Cook6 hrs 6 mins
This is a lemon herb garlic chicken dish which is made in a slow cooker to contain it's natural flavours. When we served it the meat fell away from the bone. If you wish to increase the celery and carrot you may do so without dramatically change the flavour of the dish. I normally remove the skin off the drumstick, which I recommended with this dish but feel free to leave it on. Everyone enjoyed it in our house hold, hope you will enjoy it.
- 20 g butter
- 1 kg chicken drumstick, with bone
- 1 stalk celery, chopped
- 1 carrot, chopped
- 1 1⁄4 cups chicken stock, liquid stock
- 1 lemon, juice of, freshly squeezed
- 1 spring onions or 1 green onion, finely sliced
- 3 garlic cloves, sliced
- 2 tablespoons fresh parsley, chopped
- 1 teaspoon dried oregano, ground
- salt, to taste
- ground black pepper, to taste
- In a hot non-stick pan, add butter and melt.
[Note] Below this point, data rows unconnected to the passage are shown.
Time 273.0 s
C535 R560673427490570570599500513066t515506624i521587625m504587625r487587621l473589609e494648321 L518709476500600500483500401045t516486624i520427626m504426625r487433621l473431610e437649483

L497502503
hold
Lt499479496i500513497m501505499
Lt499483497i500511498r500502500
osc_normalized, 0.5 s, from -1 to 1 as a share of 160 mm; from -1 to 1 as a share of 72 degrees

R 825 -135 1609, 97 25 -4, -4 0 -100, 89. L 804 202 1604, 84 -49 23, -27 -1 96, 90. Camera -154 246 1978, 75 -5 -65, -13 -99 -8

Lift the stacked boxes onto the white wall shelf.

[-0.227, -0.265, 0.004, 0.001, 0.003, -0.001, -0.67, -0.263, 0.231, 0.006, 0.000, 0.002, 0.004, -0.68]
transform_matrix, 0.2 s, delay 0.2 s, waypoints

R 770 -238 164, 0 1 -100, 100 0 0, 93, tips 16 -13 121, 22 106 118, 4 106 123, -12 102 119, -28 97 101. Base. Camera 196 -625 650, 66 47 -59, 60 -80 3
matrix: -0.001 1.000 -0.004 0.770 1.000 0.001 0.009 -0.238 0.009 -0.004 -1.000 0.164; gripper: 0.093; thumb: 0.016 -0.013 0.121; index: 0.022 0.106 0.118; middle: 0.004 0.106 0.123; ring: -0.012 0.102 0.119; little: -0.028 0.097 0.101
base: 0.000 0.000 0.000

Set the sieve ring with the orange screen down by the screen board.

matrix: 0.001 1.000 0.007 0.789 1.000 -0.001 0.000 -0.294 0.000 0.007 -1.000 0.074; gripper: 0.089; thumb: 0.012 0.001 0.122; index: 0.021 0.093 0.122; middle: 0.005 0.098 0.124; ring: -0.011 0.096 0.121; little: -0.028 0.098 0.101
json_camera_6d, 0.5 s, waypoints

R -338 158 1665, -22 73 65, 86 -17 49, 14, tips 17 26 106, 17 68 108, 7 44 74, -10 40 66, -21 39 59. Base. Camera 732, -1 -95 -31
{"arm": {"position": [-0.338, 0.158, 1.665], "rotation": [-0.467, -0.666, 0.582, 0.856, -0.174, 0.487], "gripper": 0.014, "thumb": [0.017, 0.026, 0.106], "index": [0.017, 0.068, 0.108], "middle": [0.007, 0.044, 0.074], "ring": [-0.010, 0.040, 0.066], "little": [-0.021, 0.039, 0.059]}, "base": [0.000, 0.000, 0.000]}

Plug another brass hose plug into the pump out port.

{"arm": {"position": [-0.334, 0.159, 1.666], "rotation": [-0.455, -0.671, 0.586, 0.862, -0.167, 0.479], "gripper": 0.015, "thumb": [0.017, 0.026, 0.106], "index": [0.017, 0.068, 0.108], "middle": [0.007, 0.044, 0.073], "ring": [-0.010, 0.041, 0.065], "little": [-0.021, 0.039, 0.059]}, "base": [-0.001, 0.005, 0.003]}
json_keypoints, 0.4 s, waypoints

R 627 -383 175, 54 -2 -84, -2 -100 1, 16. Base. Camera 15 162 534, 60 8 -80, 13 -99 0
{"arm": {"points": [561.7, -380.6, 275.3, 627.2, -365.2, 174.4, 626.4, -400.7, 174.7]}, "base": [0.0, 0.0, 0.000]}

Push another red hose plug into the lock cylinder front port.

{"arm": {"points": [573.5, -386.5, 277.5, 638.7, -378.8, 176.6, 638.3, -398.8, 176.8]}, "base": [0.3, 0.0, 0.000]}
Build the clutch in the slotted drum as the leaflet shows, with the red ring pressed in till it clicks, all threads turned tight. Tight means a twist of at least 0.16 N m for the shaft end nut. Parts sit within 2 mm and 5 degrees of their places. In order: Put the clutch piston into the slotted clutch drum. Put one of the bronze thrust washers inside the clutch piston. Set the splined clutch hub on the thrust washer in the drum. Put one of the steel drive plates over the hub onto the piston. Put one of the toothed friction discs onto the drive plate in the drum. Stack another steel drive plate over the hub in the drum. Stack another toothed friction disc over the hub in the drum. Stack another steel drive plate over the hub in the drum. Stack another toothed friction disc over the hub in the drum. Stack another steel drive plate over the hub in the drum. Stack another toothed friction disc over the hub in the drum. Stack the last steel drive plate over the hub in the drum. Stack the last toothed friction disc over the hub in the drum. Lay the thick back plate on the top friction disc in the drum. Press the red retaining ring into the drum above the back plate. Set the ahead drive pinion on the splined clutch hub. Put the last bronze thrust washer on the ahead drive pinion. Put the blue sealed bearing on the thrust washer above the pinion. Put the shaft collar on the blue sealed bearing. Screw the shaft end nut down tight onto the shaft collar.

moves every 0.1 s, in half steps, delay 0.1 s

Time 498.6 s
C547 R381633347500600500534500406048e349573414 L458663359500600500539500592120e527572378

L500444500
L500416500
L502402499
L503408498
- Add chicken drumstick and brown or seal chicken.
- Place celery & carrot on base of crock pot/slow cooker.
- Add brown chicken drumstick into the crock pot/slow cooker, making sure the chicken drumstick are not sitting on top of each other (must be laying side by side). Pour left over juices in the pan into the crock pot/slow cooker.
- Pour chicken stock and lemon juice on top of drumstick.
- Sprinkle onions, garlic, parsley, oregano, salt and black pepper on top of the chicken drumstick.
- Cover and cook on 'Low' setting for 6-8 hours. (Depending on you crock pot/slow cooker, mine tenders to cook quickly even on the slower setting).
- Serve with juices on rice or with crusty bread.